To my parents: if you're reading this, hear me out.
Ahhhh, parents. The two people whose love gave you life. But they're parents and it can be, well, embarassing to talk to them about some things. Either that or you just don't have that kind of relationship where you feel comfortable talking to them about everything and anything.
In my family, there are things I deem "appropriate" to talk about with the parentals ... and there are things I keep to myself, even though I really, really want to tell them.
Here are 8 of those things:
1. I won't always be around to help you with tech stuff.
Mom and Dad, I love you both, but you really need to create your own Apple ID and password soon. I swear it’s safe.
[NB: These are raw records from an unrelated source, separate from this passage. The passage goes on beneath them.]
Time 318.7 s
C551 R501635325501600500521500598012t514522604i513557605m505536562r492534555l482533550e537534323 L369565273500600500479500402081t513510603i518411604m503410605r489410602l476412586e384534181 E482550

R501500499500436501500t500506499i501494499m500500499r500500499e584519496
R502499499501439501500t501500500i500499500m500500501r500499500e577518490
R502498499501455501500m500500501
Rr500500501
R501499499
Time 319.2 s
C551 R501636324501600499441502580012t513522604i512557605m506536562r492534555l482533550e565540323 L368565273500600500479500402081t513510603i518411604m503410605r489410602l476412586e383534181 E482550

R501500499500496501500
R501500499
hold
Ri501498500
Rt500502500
I think it would be easier for all three of us if you don’t call me every time you want to download a new app and you need my password.
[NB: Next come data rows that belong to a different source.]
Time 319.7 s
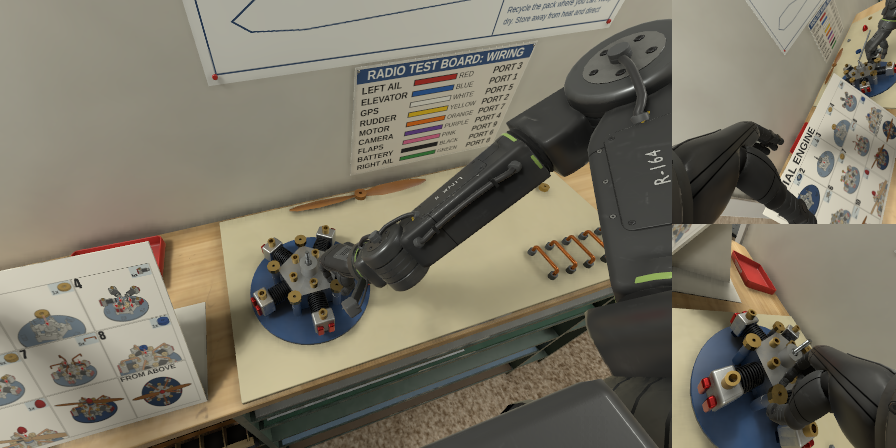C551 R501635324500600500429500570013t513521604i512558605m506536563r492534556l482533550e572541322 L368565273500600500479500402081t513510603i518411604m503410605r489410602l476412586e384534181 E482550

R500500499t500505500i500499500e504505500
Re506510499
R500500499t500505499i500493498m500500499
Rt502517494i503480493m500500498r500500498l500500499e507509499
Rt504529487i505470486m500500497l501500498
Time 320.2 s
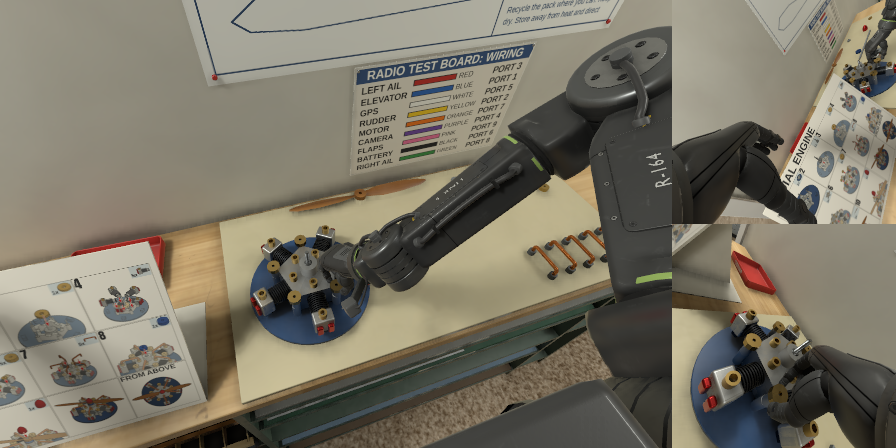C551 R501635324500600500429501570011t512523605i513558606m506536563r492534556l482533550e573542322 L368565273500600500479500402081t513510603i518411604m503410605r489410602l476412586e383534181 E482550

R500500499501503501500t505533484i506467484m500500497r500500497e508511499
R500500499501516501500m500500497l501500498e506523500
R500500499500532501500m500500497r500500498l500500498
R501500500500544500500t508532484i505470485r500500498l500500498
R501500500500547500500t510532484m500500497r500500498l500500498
2. I haven’t learned to cook yet.
I know that I should start learning how to feed myself (besides rice and instant noodles). And yes, I can't live on pizza and Chinese take-out forever. But you both are such excellent cooks that I fear your disappointment (and judgement) if I somehow, well, suck.
Not to mention, with your high cholesterol, Mom, and your diabetes, Dad, I worry. What if I add too much salt? Or sugar? Or worse .. what if I burn the whole freaking house down? (It’s a legitimate fear; I'm that bad.)
3. I’m sorry I was such a spoiled brat.
I’m an only child, but I know that that’s no excuse for thinking the world revolved around me. Dad, I'm sorry I embarassed you when I decided to throw a tantrum and roll on the floor in the middle of the department store when you told me I couldn’t have that stuffed duck (and now that I think about it, I don’t even like that duck anymore.)
And mom, I'm sorry for the shame I caused when I rolled around on the church floor at auntie's wedding when I decided I was tired and didn’t want to be there anymore. Basically, sorry for ages two to 16.
4. I need you to stop protecting me from the evils of "the real world."
People are not always nice, things will go wrong, and I might get hurt. I get it. But the only way to really help me navigate "the real world" is to let me get out there and experience it for myself. Let me explore, make mistakes and learn from them. Besides, you’ve taught me right from wrong all my life. Trust me to trust you.
5. I also need you to (politely) back out of my love life.
Yes, we broke up once (for a day) and got back together, but that doesn't mean he doesn't love me (no, he doesn't have another woman; where do you get this stuff?) I know your parental instincts warn you that our problems as a couple are mostly because of him, but realize that a. you're biased and b. there's two of us in the relationship.
Just like you guys, we have disagreements, and just like you guys, we always try to work it out. And I promise that if (emphasis on "if") he does end up breaking my heart, you are welcome to tell me, "I told you so."
6. I appreciate everything you do.
I know it’s cliche but you sacrificed so much to give me a roof over my head, food on my plate, and an education to boot. I also appreciate the fact that even though I'm a college graduate now, you haven't kicked me out yet. (Emphasis on "yet.") You’re both rockstars.
7. I love you.
Another cliche, but I actually don’t remember the last time I told you both, out loud, that I love you. I know there were times when we've disagreed on many things (from my clothes to choice of a boyfriend to well, basically, everything during age 16) and yes, I was childish enough to give you both the silent treatment. But that doesn’t mean I love you any less.
You’re my parents and I know that if everybody else were to leave me, you two would always stay.